Ahhh. The family life. Have many of you have heard that phrase “when you marry the person, you marry the family”? In the Indian culture, this is so true. There is no separation for the couple from the family. The couple becomes an extension of the family instead.
Now, this isn’t such a bad thing. I really like having a big family so having another group of relatives to hang out with is great.
But what happens when the family gets demanding on your time? What happens when they expect you to follow their rules of when, where, and what you should be doing? What happens when they call the shots without even considering what you need or are available for?
I’m pretty lucky in the sense that both sets of parents for me are really understanding about us having our own lives and knowing that we will make time for them as much as we can.
But I definitely am aware that, in this culture, this is rare. There are a lot of parents who expect a lot more than that from their children and their spouse. I don’t know if it’s worse if you are the son-in-law or the daughter-in-law. I think it probably depends on the situation and the relationship the child has with their parents to start with.
Let’s add one more complication. The expectation that we grow up with to be the perfect daughter-/son-in-law.
I think I was supposed to be able to cook everything, clean to perfection, have children, raise them, look perfect, have multiple talents, all while holding down a full time job after achieving a degree or two.
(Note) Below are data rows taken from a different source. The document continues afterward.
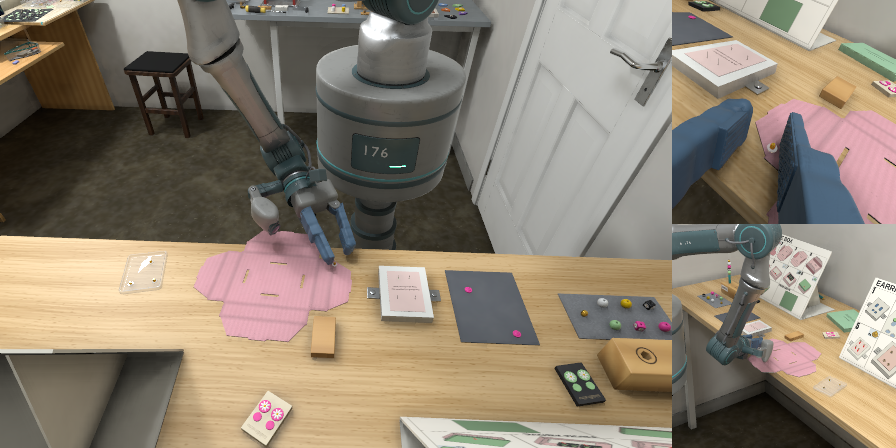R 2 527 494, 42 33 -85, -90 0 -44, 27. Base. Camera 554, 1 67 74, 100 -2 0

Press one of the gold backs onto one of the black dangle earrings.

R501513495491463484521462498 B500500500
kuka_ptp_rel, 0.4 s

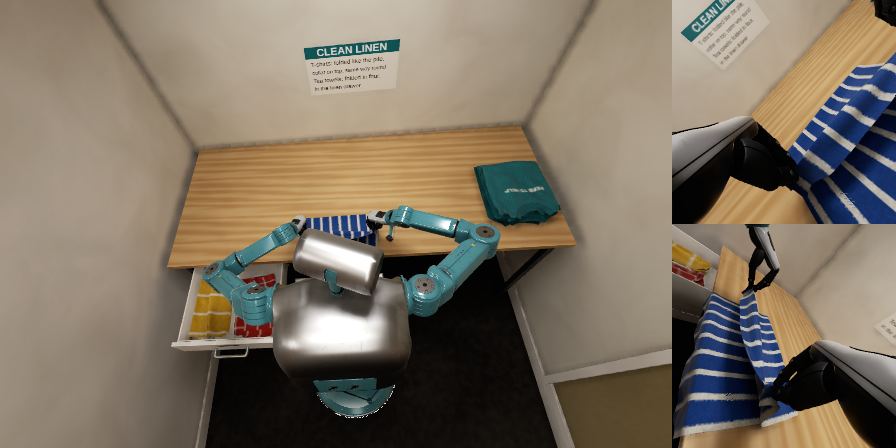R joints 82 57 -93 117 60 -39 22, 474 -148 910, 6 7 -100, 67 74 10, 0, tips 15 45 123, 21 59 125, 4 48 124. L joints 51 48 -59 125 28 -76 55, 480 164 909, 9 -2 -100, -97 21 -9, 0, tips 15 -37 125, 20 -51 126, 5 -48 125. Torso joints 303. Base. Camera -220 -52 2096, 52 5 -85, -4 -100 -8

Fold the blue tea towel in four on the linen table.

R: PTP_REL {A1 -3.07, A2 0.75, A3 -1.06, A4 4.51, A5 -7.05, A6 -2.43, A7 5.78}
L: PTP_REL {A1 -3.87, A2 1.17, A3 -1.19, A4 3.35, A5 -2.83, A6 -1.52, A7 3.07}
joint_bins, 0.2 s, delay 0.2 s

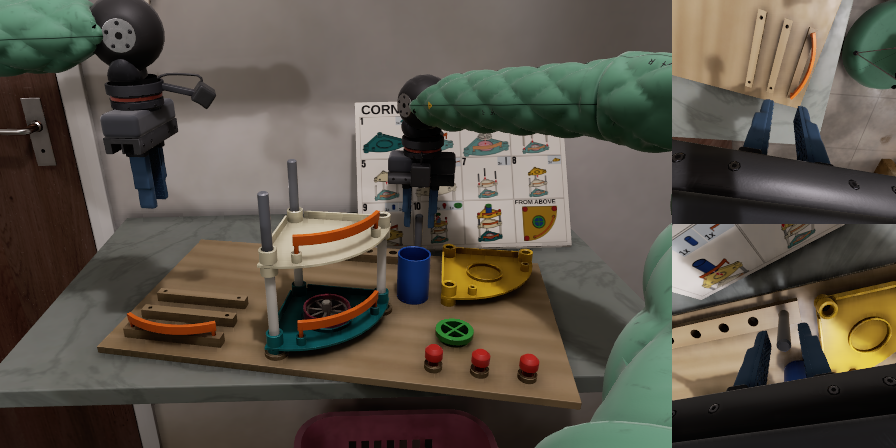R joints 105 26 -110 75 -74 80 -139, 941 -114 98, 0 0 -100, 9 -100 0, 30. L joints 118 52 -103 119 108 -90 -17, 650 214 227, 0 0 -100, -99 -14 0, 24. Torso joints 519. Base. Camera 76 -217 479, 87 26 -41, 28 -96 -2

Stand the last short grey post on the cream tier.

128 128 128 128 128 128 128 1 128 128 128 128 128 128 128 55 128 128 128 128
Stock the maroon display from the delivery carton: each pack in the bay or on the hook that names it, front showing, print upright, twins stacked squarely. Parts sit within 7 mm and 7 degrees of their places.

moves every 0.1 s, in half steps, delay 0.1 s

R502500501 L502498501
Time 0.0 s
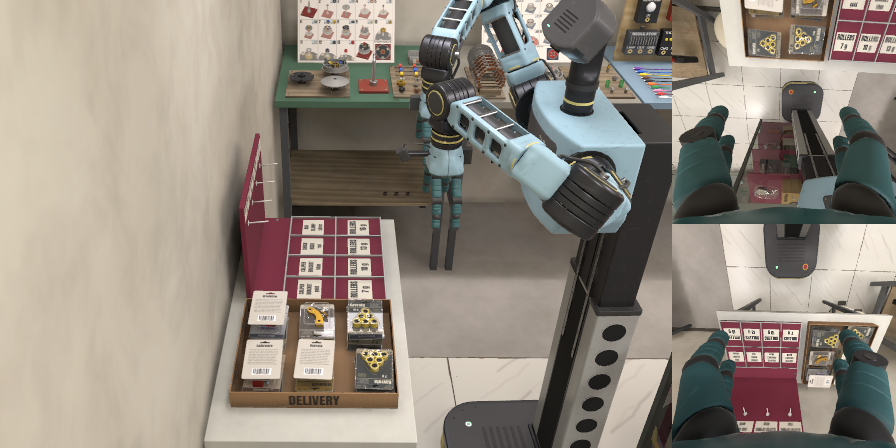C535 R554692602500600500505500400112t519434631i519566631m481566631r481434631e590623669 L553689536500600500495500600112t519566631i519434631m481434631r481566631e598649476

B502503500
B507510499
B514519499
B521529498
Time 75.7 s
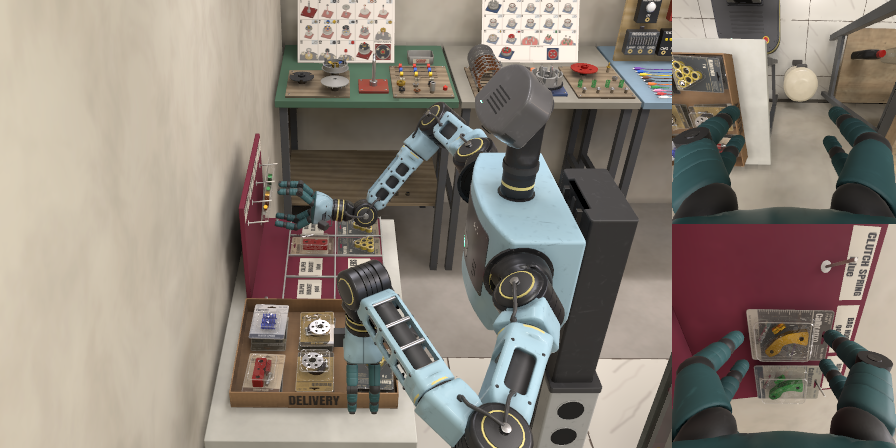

I totally failed. I think I’ve accomplished maybe 2 or 3 of that long list. Maybe.
It weighs on me that I don’t fit the idea of perfection when it comes to being the daughter-in-law. But I know that I try my best and I keep going. And luckily, I don’t hear any problems about what I can or cannot do.
Unfortunately, some people do.
The solution to this is to set boundaries. It’s not easy by any means. It’s the only thing though that will keep you from going crazy. And if you have the support of your spouse, it will at least make it that much easier to be able to do this. Boundaries are meant to draw a line with regards to what is acceptable and what isn’t. If your parents or in-laws drop in whenever they want and expect you to drop everything to entertain them, then maybe you need to ask them about calling a day before they plan on coming over to check your schedule.
It won’t be easy. And honestly, it might be a battle on its own.
But, hopefully, in the end, it’s worth it.